We all know that the second quarter was disastrous for the US economy. And now, it is official. Last week, the Bureau of Economic Analysis published the third real GDP estimate in Q2. According to the report, real GDP is an annualized rate of 31.4 percent (slightly better than the second estimate of 31.7 percent decline), or 9 percent higher than the previous quarter and the second quarter of 2019, as the chart below shows . . In other words, the US economy has suffered the fastest contraction since the government began keeping records in 1947.
While this report looks disastrous, as it is also very old news, no one really cares, while market players are always future-oriented and focus on rapid recovery. And indeed, the data is encouraging. For example, the Consumer Confidence Index has risen from 86.3 in August to 101.8 in September, the highest level since the epidemic began.
In fact, some data is somewhat discouraging. For example, September’s nonform payroll fell short of expectations (we’ll discuss this in detail in the future), while the Chicago Fed’s National Activity Index, which measures overall US economic activity, fell from 2.54 in July to 0.79 in August. Gone. This means that the economy is stagnating or slowing down rather than accelerating. Another important index is the New York Recovery Index, a combination of five sub-indices that aims to measure New York’s recovery speed. As stated in the chart below, the index hovers around 50, meaning the city is only half behind pre-epidemic levels.
The sad truth is that the pace of US recovery depends heavily on further stimulus packages. For this reason, Fed officials asked Congress to quickly strike a deal on the next aid bill. Without doubt, there will be a large rebound in the third quarter, but the economy will likely still decline throughout the year. According to the Economist Intelligence Unit, this year, the US economy will decline by 5.3 percent, probably not returning to pre-epidemic levels until 2020.
In other words, a V-shaped recovery will occur. But it will be in China, not in America. China’s COVID-19 suppression hardened in the short-term, but was actually effective in the long-term, as it allowed consumers to revert to their pre-pandemic behavior.
In contrast, the US never had a serious strategy to counter coronovirus. It is not surprising, therefore, that the end of the epidemic in America is still far away. Recently, the number of new cases has been increasing again, as the chart below shows. Even President Trump tested positive for the new virus (we’ll discuss this in detail in the next edition of the seminal Gold Report). And don’t forget that fall has just started – with winter still ahead of us!

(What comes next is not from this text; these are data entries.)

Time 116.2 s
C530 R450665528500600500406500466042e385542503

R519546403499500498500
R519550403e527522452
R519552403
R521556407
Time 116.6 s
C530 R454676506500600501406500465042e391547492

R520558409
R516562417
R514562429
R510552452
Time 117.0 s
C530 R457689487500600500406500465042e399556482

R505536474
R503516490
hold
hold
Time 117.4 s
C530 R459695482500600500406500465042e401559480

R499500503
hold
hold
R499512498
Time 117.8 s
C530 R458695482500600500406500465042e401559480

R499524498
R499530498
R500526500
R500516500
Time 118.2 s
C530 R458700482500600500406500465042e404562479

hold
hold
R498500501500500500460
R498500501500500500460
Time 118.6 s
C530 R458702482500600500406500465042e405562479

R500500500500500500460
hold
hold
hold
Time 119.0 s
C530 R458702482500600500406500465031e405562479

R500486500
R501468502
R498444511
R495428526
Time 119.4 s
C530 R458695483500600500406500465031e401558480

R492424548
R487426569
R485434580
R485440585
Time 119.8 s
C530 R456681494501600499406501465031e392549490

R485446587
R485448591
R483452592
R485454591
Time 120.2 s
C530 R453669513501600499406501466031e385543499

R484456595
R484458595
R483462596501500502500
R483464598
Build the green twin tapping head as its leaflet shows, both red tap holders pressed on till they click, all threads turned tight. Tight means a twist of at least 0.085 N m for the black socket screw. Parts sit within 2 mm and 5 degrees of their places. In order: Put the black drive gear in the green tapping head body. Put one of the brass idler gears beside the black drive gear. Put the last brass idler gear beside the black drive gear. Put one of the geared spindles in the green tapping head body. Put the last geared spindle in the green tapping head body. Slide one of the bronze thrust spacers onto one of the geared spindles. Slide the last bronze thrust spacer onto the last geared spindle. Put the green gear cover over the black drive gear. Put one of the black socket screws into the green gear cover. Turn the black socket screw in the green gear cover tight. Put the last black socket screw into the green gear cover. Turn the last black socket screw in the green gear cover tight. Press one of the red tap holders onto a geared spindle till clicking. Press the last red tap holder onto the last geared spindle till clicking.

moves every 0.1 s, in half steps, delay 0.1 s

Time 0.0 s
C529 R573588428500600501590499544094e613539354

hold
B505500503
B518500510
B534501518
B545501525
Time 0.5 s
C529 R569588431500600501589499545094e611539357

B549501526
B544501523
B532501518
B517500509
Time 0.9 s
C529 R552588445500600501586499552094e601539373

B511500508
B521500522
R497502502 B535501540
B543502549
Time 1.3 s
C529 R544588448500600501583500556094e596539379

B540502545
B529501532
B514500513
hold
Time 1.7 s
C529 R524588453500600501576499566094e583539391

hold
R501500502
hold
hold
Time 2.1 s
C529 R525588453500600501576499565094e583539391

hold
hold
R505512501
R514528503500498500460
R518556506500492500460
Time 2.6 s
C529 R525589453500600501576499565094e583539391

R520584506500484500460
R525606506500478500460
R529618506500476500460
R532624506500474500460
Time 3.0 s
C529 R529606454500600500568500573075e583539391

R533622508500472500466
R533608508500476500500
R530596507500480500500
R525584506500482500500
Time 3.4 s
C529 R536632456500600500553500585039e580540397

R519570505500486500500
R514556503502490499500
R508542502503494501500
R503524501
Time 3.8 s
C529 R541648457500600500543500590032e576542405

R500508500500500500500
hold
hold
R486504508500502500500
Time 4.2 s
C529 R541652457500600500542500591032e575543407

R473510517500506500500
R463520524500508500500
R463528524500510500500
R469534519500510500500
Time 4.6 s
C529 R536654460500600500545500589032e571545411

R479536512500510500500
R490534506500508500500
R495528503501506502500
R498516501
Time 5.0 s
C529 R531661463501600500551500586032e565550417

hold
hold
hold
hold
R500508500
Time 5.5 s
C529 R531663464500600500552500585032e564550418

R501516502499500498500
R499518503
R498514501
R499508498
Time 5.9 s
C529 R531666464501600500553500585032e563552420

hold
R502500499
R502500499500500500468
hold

And no, waiting for a vaccine is not a strategy. Even if the vaccine is invented by the end of the year, the economy cannot turn around quickly. You see, vaccines must also be delivered and injected, which takes time. Authorities may try to speed up the entire process, but its rapid implementation may result in ineffectiveness, or worse, some serious side effects. In addition, a large part of society may refuse vaccination, given the high uncertainty related to Kovid-19 and the final vaccine against it.
Implications for gold
What does this mean for the gold market? Well, just as the second quarter was disastrous for the US economy, it was also good for the gold market. And just as the third quarter was better for the economy that had partially rebounded, it was worse for the yellow metal, which went back above $ 2,000 to below $ 1,900, as indicated by the chart below.
However, given that the epidemic is not yet over and the road towards full recovery will be long and bumpy, with stimulus packages ahead along the way, it seems that the recent reform was just a good one, a long one. A short-term improvement in duration – Bull Bull Market instead of big reversal.
Investors should not forget about changes in the Fed’s monetary regime. Even though gold has not increased or fallen, the Fed’s immediate reaction to the change in strategy does not matter. You see, contrary to the widespread practice of market analysts, strategic movements should not be judged based on the response of existing financial markets. Strategic political decisions, such as the Fed’s significant changes to its monetary structure, are slow to function over time and bear fruit. Given that the discussed shift means lower real interest rates and greater tolerance for higher inflation, gold should benefit in the long run.